Я достал из заплечного мешка тряпичную лошадку, которую мне дала Сенейра. Когда я протянул игрушку Тайну, он взял ее обеими руками и кивнул очень серьезно, словно мы только что заключили сделку, а лошадка была задатком за белкокота.
— Как ты сегодня себя чувствуешь? — спросил я.
Мальчик пожал плечами.
— Мне все время жарко, и я много потею.
Я показал на линии вокруг его глаза:
— Болят?
— Иногда. А еще они извиваются и жгутся.
«О предки! Бедный малыш!» — подумал я.
— А когда болит глаз, ты… ты видишь что-нибудь странное?
Он покачал головой.
— Может, слышишь что-то необычное?
Он снова покачал головой, приподнялся на локтях и прошептал:
— Иногда они слушают.
— Что слушают? Тебя?
— Нет, — он осмотрелся, убедился, что в палате больше никого нет, и сказал: — По-моему, они подслушивают через меня.
— Сейчас тоже?
Он снова покачал головой и потрогал глаз пальцем.
— Только когда жжется. — Его нижняя губа задрожала, и он спросил: — Ты можешь сделать так, чтобы это закончилось? Мне не нравится, когда они подслушивают.
— Конечно, Тайн… — я заколебался, вспомнив, что Сенейра терпеть не могла, когда ей говорили, что все будет хорошо, если это было не так. Много толку было от того, что родители всю жизнь лгали мне про Черную Тень? — Тебе пока надо быть храбрым, Тайн. Я попытаюсь понять, что с тобой происходит, но пока тебе нужно быть храбрым.
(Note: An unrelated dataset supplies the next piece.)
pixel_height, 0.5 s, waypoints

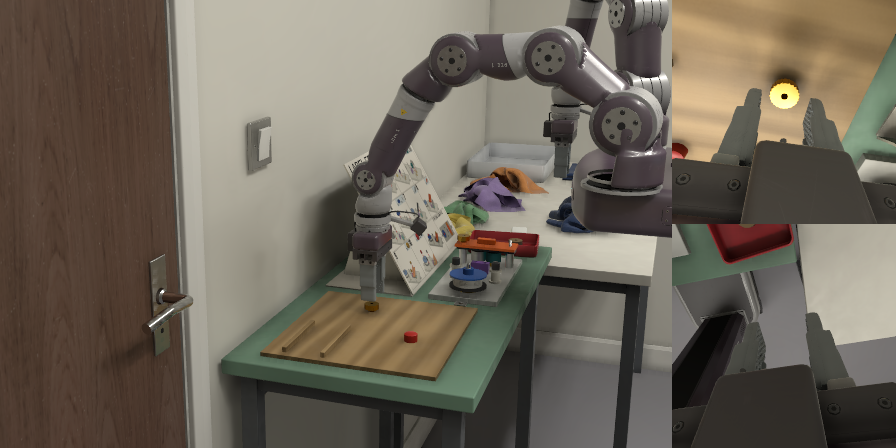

Губа у него задрожала еще сильнее, но потом он спросил:
— Как Сенни?
Я кивнул.
— Как она?
— Хорошо, — сказал он.
Я помялся еще несколько минут, не зная, что еще сказать или что еще для него сделать. Вернулся Берен со стопкой полотенец и начал обкладывать ими Тайна. Мальчик посмотрел на меня.
— Келлен?
— Да?
Он обнял себя руками, и румянец лихорадки проступил у него на лбу и щеках красноватыми пятнами.
— Тебе лучше уйти. По-моему, они снова хотят подслушивать.
— Не обращай на них внимания, Тайн, — сказал я. — Подумай о чем-нибудь другом. Думай о Сенни.
— Тебе лучше уйти, — повторил он. Радужка его глаза начала чернеть, и малыш часто заморгал. А потом прошептал: — Теперь они видят тебя, Келлен.
28
ЧЕЛОВЕК В КАПЮШОНЕ
Когда я вышел из комнаты, слова Тайна продолжали звучать в моей голове. «Теперь они видят тебя, Келлен». Будто демоны, проникавшие в малыша через Черную Тень, как-то особенно интересовались мной.
А я-то гадал, может ли моя жизнь стать еще хуже. Видимо, может.
Я кое-как нашел в лабиринте коридоров лечебницы путь наружу. Мне внезапно стало казаться, словно за мной повсюду следили чьи-то глаза, и я ускорял шаг всякий раз, как из-за своего таланта потеряться в трех соснах сворачивал куда-то не туда. Добравшись до выхода, я едва не сбил с ног какого-то врача и выбежал на прохладный вечерний воздух.